Я посмотрел на стол и увидел там красный абажур. Когда я надел его на лампу, комната приобрела и зловещий, и страшный, и сдавленно-страстный вид.
…Надевши абажур, я опять сел было на кровать, но Томилина раскрыла простыню, как бы ожидая, что я сейчас лягу под эту простыню. И я лег… Но тут случилось то, чего никогда за всю свою жизнь я не видел, не ожидал и не предполагал. Едва я ощутил горячее и плотное тело Томилиной под простыней, как вдруг она стала меня толкать и бить руками, ногами, царапать и тузить кулаками, так что я должен был тут же встать и подняться на ноги. Но она вскочила с постели и стала в исступлении наносить мне пощечины, больно ударяя обеими руками то в ту, то в другую щеку.
— Мерзость!.. Ничтожество!.. Дрянь!.. — с клокочущим шепотом и визгом обдавала она меня ругательствами; и я увидел, как у нее появилась у рта пена.
— Мерзавец!.. Наглец!.. — кричала она с налившимися кровью глазами.
Я схватил ее за обе руки, чтобы прекратить побои, но она так сильно рванула меня, что я тут же выпустил ее руки из своих и упал на пол на четвереньки. Она вновь подскочила ко мне и стала босыми ногами наносить мне удары в лицо, в нос, в рот, в глаза и по всему телу.
— Вон! — яростно шипела она. — Вон! Или я вас убью!.. Вон!..

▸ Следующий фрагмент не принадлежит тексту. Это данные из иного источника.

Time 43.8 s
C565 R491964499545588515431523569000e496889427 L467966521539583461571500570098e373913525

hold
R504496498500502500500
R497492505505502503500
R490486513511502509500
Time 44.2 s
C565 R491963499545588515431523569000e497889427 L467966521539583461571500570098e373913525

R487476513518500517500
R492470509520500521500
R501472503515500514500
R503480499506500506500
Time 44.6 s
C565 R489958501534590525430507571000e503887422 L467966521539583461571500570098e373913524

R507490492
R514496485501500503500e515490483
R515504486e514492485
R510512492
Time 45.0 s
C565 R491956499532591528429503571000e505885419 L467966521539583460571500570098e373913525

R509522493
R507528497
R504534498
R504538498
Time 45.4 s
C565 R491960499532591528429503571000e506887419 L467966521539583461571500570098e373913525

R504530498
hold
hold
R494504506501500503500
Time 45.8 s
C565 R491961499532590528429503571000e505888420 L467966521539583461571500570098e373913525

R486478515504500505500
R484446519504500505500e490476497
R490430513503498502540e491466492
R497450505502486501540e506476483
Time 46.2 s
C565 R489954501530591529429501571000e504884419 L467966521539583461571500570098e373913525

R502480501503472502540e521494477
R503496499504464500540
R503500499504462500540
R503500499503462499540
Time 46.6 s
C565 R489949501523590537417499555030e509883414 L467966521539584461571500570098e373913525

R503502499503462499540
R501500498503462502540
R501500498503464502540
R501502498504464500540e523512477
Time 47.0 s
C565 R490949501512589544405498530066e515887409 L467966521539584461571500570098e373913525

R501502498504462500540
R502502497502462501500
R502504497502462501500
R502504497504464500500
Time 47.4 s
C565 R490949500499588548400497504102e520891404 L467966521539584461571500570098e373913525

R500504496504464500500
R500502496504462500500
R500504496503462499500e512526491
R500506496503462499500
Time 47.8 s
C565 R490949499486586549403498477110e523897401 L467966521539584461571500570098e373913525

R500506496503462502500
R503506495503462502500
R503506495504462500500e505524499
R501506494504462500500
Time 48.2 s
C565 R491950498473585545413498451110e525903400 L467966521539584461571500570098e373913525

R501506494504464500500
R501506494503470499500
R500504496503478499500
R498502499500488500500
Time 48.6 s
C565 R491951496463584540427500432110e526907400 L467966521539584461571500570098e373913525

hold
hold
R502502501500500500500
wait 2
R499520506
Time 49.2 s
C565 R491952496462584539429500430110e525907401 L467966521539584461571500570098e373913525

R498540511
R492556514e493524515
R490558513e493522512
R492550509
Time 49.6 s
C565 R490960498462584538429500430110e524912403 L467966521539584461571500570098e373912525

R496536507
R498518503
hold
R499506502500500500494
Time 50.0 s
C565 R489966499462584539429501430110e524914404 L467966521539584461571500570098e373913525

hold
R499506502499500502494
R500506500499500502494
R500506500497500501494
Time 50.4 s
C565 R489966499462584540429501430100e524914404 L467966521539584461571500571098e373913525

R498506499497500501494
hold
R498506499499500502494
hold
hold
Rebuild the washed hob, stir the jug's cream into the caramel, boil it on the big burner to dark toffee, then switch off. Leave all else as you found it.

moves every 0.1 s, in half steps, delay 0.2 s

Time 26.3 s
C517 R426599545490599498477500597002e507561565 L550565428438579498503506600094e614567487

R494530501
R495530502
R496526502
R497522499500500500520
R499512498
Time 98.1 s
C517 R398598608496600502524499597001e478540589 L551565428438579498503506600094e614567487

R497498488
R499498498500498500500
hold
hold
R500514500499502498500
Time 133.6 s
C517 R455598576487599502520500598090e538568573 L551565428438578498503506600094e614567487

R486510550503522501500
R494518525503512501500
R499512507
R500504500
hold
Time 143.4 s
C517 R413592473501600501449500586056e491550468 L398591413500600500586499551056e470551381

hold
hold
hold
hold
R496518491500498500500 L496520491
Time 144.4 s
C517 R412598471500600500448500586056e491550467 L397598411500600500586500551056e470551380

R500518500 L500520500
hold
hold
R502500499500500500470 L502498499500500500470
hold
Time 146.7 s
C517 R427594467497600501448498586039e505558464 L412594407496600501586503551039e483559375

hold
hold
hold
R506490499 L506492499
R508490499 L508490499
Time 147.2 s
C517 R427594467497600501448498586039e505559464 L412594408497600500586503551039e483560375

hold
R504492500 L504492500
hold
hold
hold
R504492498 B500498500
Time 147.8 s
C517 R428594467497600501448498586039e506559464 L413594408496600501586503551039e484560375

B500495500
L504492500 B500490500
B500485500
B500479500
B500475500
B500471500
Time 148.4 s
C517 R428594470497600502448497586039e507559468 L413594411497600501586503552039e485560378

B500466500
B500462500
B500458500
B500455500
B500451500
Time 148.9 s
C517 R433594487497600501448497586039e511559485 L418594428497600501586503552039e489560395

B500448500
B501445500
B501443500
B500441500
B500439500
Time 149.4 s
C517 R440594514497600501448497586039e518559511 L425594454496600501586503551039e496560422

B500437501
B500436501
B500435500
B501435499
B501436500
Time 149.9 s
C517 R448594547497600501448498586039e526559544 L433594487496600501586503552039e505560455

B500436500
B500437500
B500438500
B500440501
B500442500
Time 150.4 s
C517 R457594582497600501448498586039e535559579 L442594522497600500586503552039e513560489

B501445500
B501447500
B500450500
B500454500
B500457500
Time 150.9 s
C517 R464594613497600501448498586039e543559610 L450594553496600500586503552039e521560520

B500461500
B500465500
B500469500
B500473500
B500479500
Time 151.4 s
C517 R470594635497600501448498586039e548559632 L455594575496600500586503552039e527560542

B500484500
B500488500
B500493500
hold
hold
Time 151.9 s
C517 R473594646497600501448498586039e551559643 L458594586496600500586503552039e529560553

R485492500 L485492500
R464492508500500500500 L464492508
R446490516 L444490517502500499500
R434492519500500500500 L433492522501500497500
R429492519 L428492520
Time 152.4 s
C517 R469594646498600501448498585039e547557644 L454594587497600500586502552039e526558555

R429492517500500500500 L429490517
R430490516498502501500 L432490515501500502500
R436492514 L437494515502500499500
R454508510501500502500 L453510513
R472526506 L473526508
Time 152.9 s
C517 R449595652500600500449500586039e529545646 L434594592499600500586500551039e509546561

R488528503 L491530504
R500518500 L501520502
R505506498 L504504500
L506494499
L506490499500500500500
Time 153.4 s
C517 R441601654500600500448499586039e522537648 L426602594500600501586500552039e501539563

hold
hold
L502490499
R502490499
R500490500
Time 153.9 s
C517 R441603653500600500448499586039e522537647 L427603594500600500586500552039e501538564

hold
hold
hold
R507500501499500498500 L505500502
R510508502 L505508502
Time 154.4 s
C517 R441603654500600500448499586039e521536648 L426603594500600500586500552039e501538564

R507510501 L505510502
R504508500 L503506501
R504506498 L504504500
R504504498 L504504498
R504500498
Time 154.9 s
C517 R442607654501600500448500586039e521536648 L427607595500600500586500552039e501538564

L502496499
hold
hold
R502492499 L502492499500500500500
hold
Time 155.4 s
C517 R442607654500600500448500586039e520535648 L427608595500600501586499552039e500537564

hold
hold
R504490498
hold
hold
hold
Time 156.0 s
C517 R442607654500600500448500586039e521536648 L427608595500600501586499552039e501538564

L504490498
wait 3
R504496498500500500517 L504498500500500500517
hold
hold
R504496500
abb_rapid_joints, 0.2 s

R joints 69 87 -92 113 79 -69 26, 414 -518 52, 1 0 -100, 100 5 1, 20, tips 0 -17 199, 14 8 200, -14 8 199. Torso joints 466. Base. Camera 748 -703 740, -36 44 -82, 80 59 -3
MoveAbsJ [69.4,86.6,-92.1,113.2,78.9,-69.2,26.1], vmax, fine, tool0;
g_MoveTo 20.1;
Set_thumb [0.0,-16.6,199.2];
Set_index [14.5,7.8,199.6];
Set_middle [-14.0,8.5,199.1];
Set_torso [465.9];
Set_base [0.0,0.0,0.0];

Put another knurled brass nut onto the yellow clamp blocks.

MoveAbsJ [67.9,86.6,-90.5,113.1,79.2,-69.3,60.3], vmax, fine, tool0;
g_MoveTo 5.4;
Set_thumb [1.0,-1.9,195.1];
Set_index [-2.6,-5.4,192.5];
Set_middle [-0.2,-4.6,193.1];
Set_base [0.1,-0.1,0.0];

Что же? Резюмируем трагически-музыкальное мироощущение снова словами Лосева: «Мир мучительный и сладостный, напоенный восторгами и мучительно-сладкими исступлениями; мир, в котором погашены все познавательные жесты и отсутствуют логические определения и нормы; мир, который не делится на сознание и бытие, но весь есть некая их синтетическая и извечная слитность; мир, данный как вечное Стремление и Воля, саморазрушение и истощение и как вечное Творчество и Воскресение; мир, который насквозь есть Божество и его страстная Жизнь и Страсть, в котором растворились и синтетически воссоединились природа и человек, судьба и Божество, история и вселенские судьбы Абсолютного; наконец, мир беспринципный и вечно играющий, беспричинный и бесцельный, мир, где слиты начала и концы, где нет меры и веса, мир — капризные грезы, мир как непостоянное море снов и неустанная бездна откровений. Это — музыка и музыкальный восторг».

Интерлюдия 5 и Постлюдия

Война была объявлена еще третьего дня, а перед этим по крайней мере целую неделю газеты были переполнены сообщениями о переговорах, ультиматумах, мобилизациях и пр. А мы-то ничего не знали! (…) После ряда бессмысленных междометий и недоуменных сумбурных вопросов первое внятное слово сказал Чегодаев:
— А ну ее к черту, эту войну!.. Пойдемте доигрывать!..
Это было безумие. Надо было немедленно потушить огни и спустить шторы, и надо было действительно залезть в погреб, чтобы дождаться рассвета, когда аэропланы уже не могли появиться так внезапно… Но никто не знал, что это было безумие… И все ушли в гостиную. Играли вторую часть трио с самого начала… Едва-едва проиграли несколько тактов трио и еще Томилина не кончила основную тему для вариаций, как раздался новый оглушительный треск и грохот, и весь дом озарился ярким огнем взорвавшихся бомб.
……………………………………………………………………………………….
Осколками бомб я был тяжело ранен, и даже поднимался вопрос об ампутации левой ноги. Только накануне моего прихода в себя было решено ампутацию не производить. (…) Скоро узнал я печальную новость, что имение Запольских со всеми службами и садом сгорело целиком и дотла, а его милые хозяева, Михаил Иванович и Капитолина Ивановна, вместе с своими гостями, Томилиной, Чегодаевым и Соколовым, были убиты тогда же взрывными бомбами, и тела их после пожара нашли в таком виде, что нельзя было отличить одно от другого.

Наконец, о последнем, третьем плане трагического мироощущения, о котором я обещал сказать. Этот план, как говорит Лосев, преображенной и воскресшей жизни, светлой ее основы. Ведь не будь этого света в недрах бытия, мы не знали бы и что такое мрак трагедии. Мрак познается только в сравнении со светом. «На самом же деле музыка не насквозь хаотична. Она возвещает хаос накануне преображения. Это простой вывод из того чувства некоего метафизического утешения, которое дает душе даже самая трагическая музыка (и такая-то музыка в особенности)», — признается Лосев.